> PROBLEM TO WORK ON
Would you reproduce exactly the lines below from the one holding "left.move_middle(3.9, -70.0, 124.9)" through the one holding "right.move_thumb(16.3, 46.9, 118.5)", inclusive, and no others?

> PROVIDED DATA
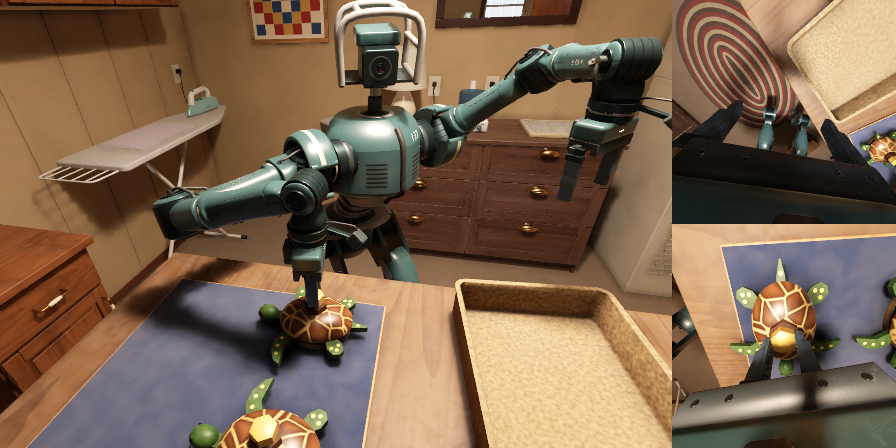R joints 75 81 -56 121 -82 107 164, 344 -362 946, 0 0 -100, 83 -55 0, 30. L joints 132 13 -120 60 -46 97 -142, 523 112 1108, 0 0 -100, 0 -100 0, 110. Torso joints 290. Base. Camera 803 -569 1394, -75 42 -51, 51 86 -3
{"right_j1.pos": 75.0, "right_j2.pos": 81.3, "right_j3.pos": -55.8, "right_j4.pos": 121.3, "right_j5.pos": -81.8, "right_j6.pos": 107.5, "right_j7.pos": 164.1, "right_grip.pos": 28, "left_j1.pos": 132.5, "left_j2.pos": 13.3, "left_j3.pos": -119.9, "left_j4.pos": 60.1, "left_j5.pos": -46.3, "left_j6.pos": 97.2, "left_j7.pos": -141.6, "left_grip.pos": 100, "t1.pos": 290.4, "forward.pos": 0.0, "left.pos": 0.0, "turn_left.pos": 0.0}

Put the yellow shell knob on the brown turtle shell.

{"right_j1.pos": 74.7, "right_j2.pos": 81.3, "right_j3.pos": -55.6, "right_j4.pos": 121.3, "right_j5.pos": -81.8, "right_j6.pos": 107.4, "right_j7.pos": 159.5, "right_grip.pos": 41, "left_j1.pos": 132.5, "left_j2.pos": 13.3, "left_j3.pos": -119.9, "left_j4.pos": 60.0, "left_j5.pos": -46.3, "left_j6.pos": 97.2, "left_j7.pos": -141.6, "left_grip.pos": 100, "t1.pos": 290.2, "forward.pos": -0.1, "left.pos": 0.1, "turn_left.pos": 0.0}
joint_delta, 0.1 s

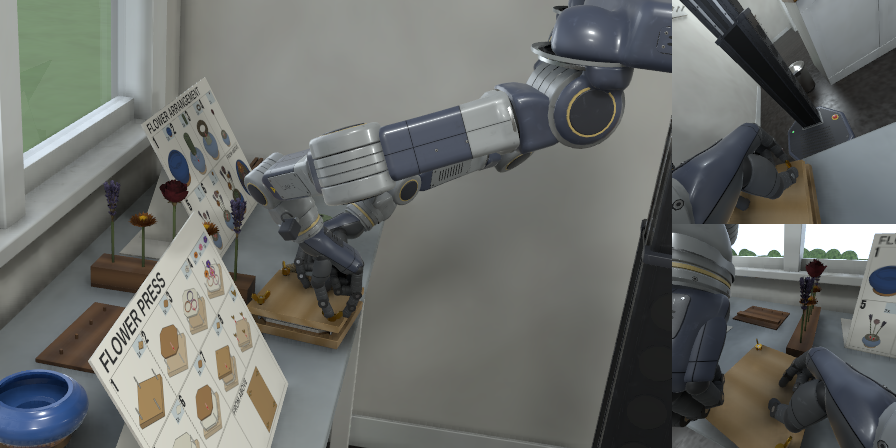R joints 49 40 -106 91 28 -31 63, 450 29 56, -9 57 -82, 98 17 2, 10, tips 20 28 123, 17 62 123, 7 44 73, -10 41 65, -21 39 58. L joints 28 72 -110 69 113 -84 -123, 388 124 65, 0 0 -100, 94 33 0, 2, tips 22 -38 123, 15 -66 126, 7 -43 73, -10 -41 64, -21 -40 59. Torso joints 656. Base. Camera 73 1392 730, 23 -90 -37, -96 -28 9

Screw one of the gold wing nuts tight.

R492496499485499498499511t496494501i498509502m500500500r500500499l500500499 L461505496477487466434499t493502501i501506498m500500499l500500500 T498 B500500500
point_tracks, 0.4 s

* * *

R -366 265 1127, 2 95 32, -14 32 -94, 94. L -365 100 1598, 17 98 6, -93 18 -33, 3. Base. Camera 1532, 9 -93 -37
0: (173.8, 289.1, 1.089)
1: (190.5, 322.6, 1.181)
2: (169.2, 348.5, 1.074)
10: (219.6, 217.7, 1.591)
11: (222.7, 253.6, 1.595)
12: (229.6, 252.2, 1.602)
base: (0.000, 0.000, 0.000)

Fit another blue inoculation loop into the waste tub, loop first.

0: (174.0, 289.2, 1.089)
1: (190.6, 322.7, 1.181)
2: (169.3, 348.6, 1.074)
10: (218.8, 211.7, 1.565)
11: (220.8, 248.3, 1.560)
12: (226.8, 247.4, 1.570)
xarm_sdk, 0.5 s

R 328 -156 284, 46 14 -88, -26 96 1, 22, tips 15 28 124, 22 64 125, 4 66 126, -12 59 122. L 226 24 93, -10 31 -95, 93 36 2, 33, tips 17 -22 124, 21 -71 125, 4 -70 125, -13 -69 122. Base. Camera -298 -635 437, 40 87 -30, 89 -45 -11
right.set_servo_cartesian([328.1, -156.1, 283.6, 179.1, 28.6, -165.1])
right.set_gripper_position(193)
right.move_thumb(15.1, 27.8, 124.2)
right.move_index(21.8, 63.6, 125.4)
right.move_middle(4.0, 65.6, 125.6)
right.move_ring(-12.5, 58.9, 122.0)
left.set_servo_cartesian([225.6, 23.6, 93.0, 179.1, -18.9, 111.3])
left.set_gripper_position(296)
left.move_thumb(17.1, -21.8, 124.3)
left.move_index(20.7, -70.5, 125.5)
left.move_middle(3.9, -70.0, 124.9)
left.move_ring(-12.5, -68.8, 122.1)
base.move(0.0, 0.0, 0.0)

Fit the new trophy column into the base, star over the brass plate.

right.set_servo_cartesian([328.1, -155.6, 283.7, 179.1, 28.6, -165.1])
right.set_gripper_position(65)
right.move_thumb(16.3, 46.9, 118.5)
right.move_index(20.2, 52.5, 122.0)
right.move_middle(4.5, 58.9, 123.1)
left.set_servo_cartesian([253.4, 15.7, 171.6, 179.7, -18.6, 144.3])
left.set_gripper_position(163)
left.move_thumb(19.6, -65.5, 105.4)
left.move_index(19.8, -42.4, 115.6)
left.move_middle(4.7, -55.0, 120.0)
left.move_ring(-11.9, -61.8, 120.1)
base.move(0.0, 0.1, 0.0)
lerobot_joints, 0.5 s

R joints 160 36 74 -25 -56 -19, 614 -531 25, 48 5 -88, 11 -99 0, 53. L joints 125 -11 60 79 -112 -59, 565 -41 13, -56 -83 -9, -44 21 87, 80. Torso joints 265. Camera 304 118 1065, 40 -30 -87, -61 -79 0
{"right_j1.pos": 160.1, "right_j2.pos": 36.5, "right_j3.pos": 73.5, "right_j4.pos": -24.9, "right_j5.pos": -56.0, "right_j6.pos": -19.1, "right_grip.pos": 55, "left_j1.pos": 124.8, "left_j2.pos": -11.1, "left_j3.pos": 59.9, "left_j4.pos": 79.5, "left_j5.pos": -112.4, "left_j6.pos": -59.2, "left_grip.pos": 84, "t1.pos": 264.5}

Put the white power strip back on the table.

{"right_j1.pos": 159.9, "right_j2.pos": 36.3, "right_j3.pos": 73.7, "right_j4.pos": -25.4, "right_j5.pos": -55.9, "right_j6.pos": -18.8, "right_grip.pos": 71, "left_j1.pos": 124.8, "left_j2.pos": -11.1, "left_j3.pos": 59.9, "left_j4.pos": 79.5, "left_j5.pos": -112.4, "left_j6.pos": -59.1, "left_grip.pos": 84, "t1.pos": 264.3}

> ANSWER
left.move_middle(3.9, -70.0, 124.9)
left.move_ring(-12.5, -68.8, 122.1)
base.move(0.0, 0.0, 0.0)

Fit the new trophy column into the base, star over the brass plate.

right.set_servo_cartesian([328.1, -155.6, 283.7, 179.1, 28.6, -165.1])
right.set_gripper_position(65)
right.move_thumb(16.3, 46.9, 118.5)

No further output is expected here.